Ireland Scouting Report:

  • The Irish scrum will be a test – they’ve only lost 1 in this Championship – but they did struggle against the French unit that Scotland had the edge over last week.
  • Their lineout has been solid but has wobbled at crucial moments – England and, to a lesser extent, France were able to put pressure on Rory Best’s throw.
  • Ireland will use the maul but it is not one of their primary weapons. Given perceived Scottish weakness in defending this tactic will Ireland change their gameplan to try and take advantage?
  • The rarely sighted Irish offloading game made an appearance against Italy. The 12 offloads in that match were more than double what they had attempted in their other three 6 Nations game combined (5 OLs). Will they stick or twist against Scotland?
  • Robbie Henshaw is key to Ireland’s attacking systems. He already has 55 carries in this 6 Nations (Scotland’s starting centres combined can only muster 40) and how he is defended by Alex Dunbar could have a significant influence on the outcome of the game.

Previous results
This will be the 9th time the 2 sides have met in Dublin in the Six Nations. Scotland have only managed a single win – the same as against Wales, but at least better than entirely winless runs in Paris and London…

L L L L   L W L L

Most recent meeting at the Aviva Stadium:

Ireland 28-6 Scotland

23 players return from that fixture – 11 for the home side and 12 for the visitors. Until this weekend Italy had been the only opponents Scotland had faced who had a higher turnover of players. Ireland’s bad luck with injuries and a process of rebuilding after the World Cup may have restricted Joe Schmidt’s options – but some talented youngsters have shown there is more than likely still a bright future for this Irish side.

Significant stats from that game

Ireland 3 Scotland 0
Scottish tries have been a rarity in this fixture. In fact they’ve only managed to cross the whitewash 4 times in the last decade of championship matches against their Celtic cousins. This is the worst scoring record the Scots have against any of their 6 Nations opponents. It’s an area that is improving though with only 2 tryless matches in the last 25 since Vern Cotter took over.

Defenders beaten:
Ireland 18 Scotland 15
An illustration that not all missed tackles are created equal. Whereas when Ireland broke through they created (and took) scoring opportunities, Scotland couldn’t take advantage when they found any chink in the Irish armour.

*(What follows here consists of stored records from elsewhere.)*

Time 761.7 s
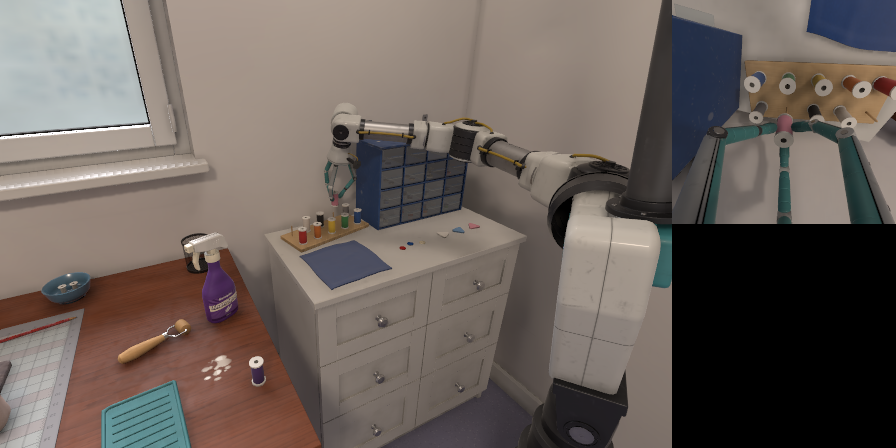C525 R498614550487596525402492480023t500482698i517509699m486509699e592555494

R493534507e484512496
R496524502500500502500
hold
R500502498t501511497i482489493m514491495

The dark blues efficiency in taking their chances last week (picking up points on all 6 visits to the French 22) suggests they may now be better able to capitalise when the defensive line is broken.

Metres run:
Rob Kearney 75m Stuart Hogg 75m
The 2 full backs made the most ground for their teams. Stuart Hogg was responsible for a huge proportion of his side’s offensive output (3 clean breaks, 6 defenders beaten and 4 offloads). The opposing coaches will have noted how key Hogg and Simon Zebo were to their teams’ attacking play in the last round of 6 Nations games and will be keen to minimise opportunities for the 2 number 15s to get the ball in their hands.

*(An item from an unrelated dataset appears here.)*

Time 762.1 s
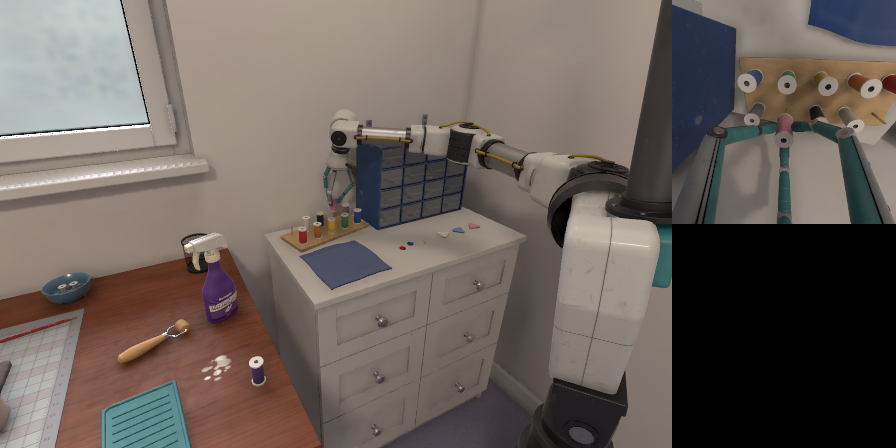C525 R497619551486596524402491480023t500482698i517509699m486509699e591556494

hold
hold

Referee: Pascal Gauzere (FFR)
Assistant Referees: Craig Joubert (SARU), Alexandre Ruiz (FFR)
TMO: Shaun Veldsman (SARU)

This will only be the 3rd time M. Gauzere has refereed Scotland – a win in the US of A and last season’s 6 Nations thrashing at the hands of Saturday’s opponents, Ireland. At scrum time both teams need to expect a high percentage of resets, a low percentage of scrums successfully completed – and a lot of penalties or free kicks. As Glasgow have discovered already this season he will tend to reward the side who look to have the upper hand early on. If one side can dominate the first couple of scrums it could be a long afternoon for their opponents.